Oltre al magico e fantasioso carrello trasportatore della metafora, il laboratorio che fabbrica il sogno di Giuseppe dovrà disporre di altre strumentazioni e, in particolare, di un’ampia scaffalatura che ospiti i banchi di memoria, di una basica attitudine narrativa e di un aggeggio che consenta la traduzione delle immagini in parole e delle parole in immagini.
Il sogno narrato nel presente assembla liberamente nella scena brandelli di passato. Dunque il laboratorio di Giuseppe dovrà disporre di tutti i tipi di memoria che conosciamo: della memoria a breve che, come fornitrice di resti diurni era già il primo fornitore del sogno freudiano, di quella a lungo temine perché il sogno tesse le sue storie senza rispetto del calendario e della cronologia, ma anche della memoria semantica ed episodica e soprattutto anche del gran calderone oscuro della memoria implicita. Quando siamo intenti a rievocare qualcosa a livello semantico o episodico (e accade di norma nel sogno) sappiamo che stiamo ricordando qualcosa; ciò che non accade, invece, nel caso della memoria implicita. Con la memoria semantica siamo in grado di rievocare dati e informazioni, persino sequenze intricate di collegamenti logici, mentre con quella episodica siamo soliti abitare un ricordo come in un effettivo viaggio nel tempo con la rievocazione di situazioni e vissuti soggettivi emozionalmente marcati e di rivissuti scenici e sensoriali e forse somato-sensoriali. Inoltre nell’ambito di questo tipo di esperienza il nostro vissuto può essere evocato da osservatore (come se io assistessi alla riproposizione della scena guardandola dall’esterno) oppure da partecipante, (cioè dall’interno e in genere con una più intensa partecipazione emotiva). Tutte evenienze mnestiche che siamo abituati a riscontrare nei sogni narrati, in cui però ha particolare rilevanza la più sotterranea e meno facilmente identificabile attivazione della memoria implicita.

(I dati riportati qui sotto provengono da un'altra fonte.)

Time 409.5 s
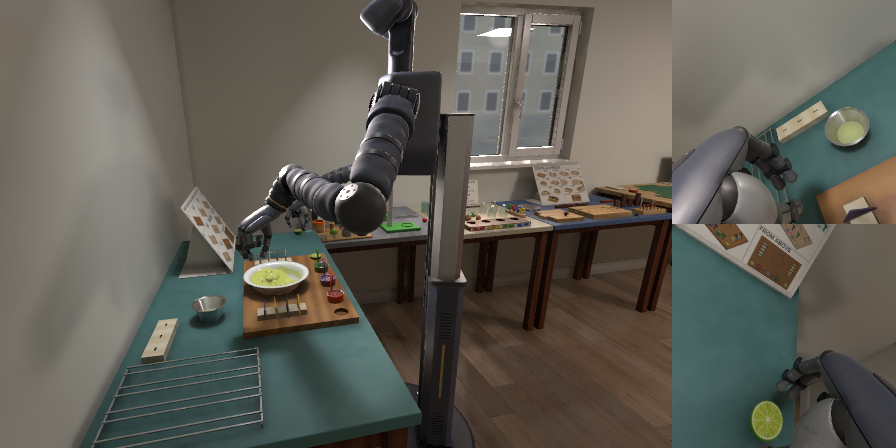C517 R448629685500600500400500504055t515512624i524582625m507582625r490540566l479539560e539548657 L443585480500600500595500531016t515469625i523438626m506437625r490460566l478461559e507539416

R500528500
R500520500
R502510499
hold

La riattivazione dei ricordi impliciti è spesso influenzata da fattori dell’ambiente interno o esterno. Quando è presente un isomorfismo tra la situazione attuale e quella ricordata si parla di ecforia che dipende dalle caratteristiche dello stimolo scatenante e dalle modalità con cui tale rappresentazione è stata registrata nella memoria. A questo effetto è legato il fatto che il richiamo di ricordi espliciti è facilitato quando le condizioni in cui ci troviamo sono simili (dal punto di vista interno o esterno) a quelle che erano presenti al momento della registrazione del ricordo. La memoria esplicita è cioè contesto-dipendente. Talvolta però possiamo avere un ricordo di un avvenimento senza tuttavia avvertire alcuno stimolo scatenante. In alcuni casi una breve analisi rende possibile trovare in qualche analogia o isomorfismo tale configurazione scatenante. È anche possibile avere tuttavia una netta sensazione ecforica e di stare dunque viaggiando mentalmente nel nostro passato anche se in realtà quell’avvenimento non si è mai verificato. Una esperienza ecforica è più o meno ricca in relazione alla complessità degli stimoli che l’hanno stimolata e che possono dare origine a una cascata associativa, ma anche l’ecforia iniziale può essere seguita da una ulteriore cascata di legami associativi determinati sia dal contenuto del ricordo che dalla situazione attuale. Ciò che, in generale, porta a un rimodellamento costante dei ricordi.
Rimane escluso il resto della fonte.